Utilizando-se de um tema bastante importante para os dias de hoje- apesar de ser uma montagem original de 2007-, a Pandorga Companhia de Teatro, está em cartaz no Teatro Cândido Mendes, aos sábados e domingos às 17h, em Ipanema- Rio de Janeiro- , com a peça “O Menino que brincava de Ser”. Inspirado no livro homônimo de Georgina Martins, conta a história de três crianças durante o ensaio de um espetáculo de teatro que apresentarão no auditório da escola. O texto escolhido é “O menino que brincava de ser”. Dudu é uma criança que gosta de brincar de ser várias personagens femininas – bruxas, mãe ou heroínas – e sofre com piadas na escola, e com a incompreensão de alguns de seus familiares, devido ao seu gosto em querer interpretar personagens de gêneros femininos. Para isso, seus pais, buscam respostas em dois especialistas da área médica. Onde encontram sugestões mais claras, e mais lúcidas, sobre o tema da fantasia, da liberdade e de orientação. Tendo em sua avó materna, que é também atriz, um apoio total em sua opção.
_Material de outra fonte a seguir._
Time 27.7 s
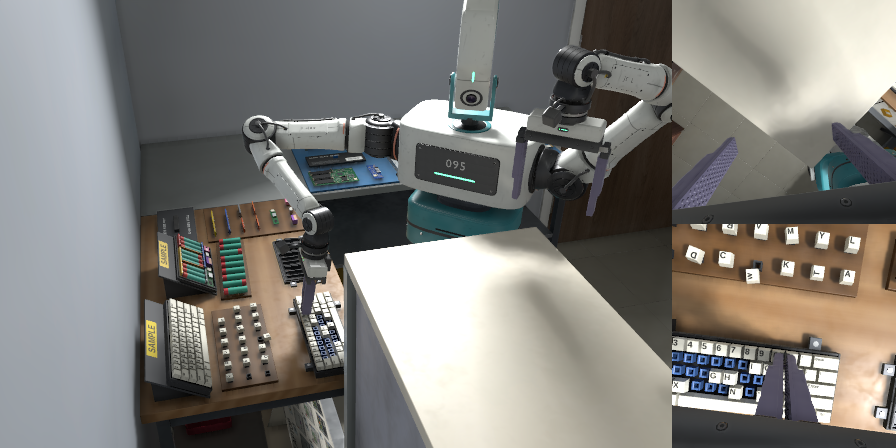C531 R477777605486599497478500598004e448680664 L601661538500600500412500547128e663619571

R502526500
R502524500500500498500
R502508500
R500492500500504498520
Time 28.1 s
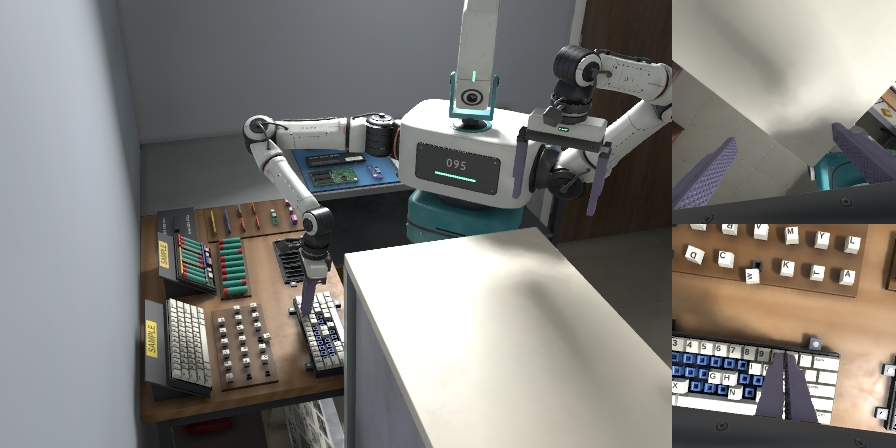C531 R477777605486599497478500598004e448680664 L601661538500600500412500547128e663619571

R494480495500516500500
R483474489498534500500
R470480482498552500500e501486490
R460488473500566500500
A personagem de Dudu, interpretada por Giuseppe Marin, deixa claro desde o início do espetáculo qual é a sua orientação

A personagem de Dudu, interpretada por Giuseppe Marin, deixa claro desde o início do espetáculo qual é a sua orientação. Esvaziando a discussão sobre gêneros e levando a peça a mostrar apenas quadros sobre bullying. Foto de Reanto Mangolin.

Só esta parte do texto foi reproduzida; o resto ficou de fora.